Academic Researcher

Professor Nemeth has over 100 publications in peer reviewed journals and books. Her work, primarily on influence and group decision making processes, has been translated in various languages and broadly applied to both business and to the law. Her most recent work has been on the topic of creativity and innovation and has included interviews with Nobel laureates in the sciences as well as entrepreneurs and CEOs of innovative companies. A complete list of her work and publications can be found in the curriculum vitae. Additional publications can be found and downloaded in the section on Consulting Services.

Areas of Research Interest

Social Psychology and Organizational Behaviour.

Research specialties are influence, creativity and small group decision making with a particular emphasis on the value of properly managed dissent for stimulating thought and creativity. Her work has been broadly applied, most notably in jury decision-making and the managing of innovation in organizational settings.

Additional related topics of her research include corporate cultures, profiting from diversity and dissent, the psychology of creative scientists and techniques, including brainstorming, for improving the quality of decision making and creativity.

Description

For most of Professor Nemeth’s professional career, she has studied small group decision making with an emphasis on the ways in which such decisions can be made “better”, more correct and more creative. Her emphasis has been on influence processes in general and the value of dissent, in particular, as she provides repeated evidence that dissent, even when it is wrong, stimulates divergent thinking, a consideration of more alternatives, and ultimately serves the detection of truths and the finding of creative solutions (“Minority Influence Theory”).

This research, while both experimental and naturalistic, concentrates on basic cognitive and influence processes. However, it has been broadly applied to law and to business.
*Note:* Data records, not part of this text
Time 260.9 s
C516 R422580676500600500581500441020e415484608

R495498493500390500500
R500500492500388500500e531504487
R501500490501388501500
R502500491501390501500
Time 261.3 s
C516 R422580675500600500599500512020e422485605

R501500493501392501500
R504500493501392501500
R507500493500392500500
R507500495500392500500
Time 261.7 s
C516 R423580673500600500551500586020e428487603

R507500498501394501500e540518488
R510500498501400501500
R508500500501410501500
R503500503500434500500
The work relevant to law is primarily on jury decision making and the reader is referred to “Jury Trials: Psychology and the Law” published in the Advances in Experimental Social Psychology (ed L. Berkowitz), 1981, 14 ,pp 309-367., as well as to a comparative analysis of France vs the United States. Professor Nemeth has also consulted extensively on jury trials and she was the first woman and the first social scientist to give an invited address to the Oregon Bar Association.
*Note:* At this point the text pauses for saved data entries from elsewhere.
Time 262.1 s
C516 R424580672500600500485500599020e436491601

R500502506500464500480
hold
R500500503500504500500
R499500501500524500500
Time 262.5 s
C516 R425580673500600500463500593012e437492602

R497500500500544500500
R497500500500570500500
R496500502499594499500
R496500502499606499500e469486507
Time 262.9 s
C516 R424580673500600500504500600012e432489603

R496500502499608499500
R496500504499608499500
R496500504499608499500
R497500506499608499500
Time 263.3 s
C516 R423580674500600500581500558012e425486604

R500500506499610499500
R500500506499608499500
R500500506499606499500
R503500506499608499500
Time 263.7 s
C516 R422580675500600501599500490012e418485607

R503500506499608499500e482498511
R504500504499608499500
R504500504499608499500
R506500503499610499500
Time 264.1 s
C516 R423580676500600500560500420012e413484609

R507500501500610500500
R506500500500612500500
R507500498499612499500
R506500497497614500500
The research pertinent to business has focused not only on the quality of decision making and “teams” but also on corporate cultures that foster innovation. The Reader is referred to “Managing Innovation: When Less is More” published in the California Management Review (Fall 1997).

Professor Nemeth has given invited addresses on teams, decision making, persuasion, corporate cultures and innovation to the Business Schools or Schools of Management at Cornell, Harvard, Northwestern, MIT, Yale and at Aston Business School and London Business School in the United Kingdom as well as the School of Management in St. Petersburg, Russia, and UC Berkeley. In 2004-2005, she was named a Leverhulme Fellow, one of the most prestigious awards in social science in the United Kingdom, one which required addresses to Business Schools and local communities. She served 6 years as the Chair of the Board of Advisors to the Institute of Management, Innovation and Organization at the Haas school of Business at UC Berkeley.

As part of her research interests in creativity and innovation, Professor Nemeth spent 3 years interviewing Nobel laureates in Chemistry and Physics for 10-12 hours each and is currently preparing a book on that project. Other research interests include diversity of team members, techniques for raising the level of creativity (e.g. brainstorming, devil’s advocate), power (its uses and abuses) and persuasive tactics as well as cross cultural differences in creativity and influence processes. Her work on brainstorming was featured in an article in the New Yorker in 2012.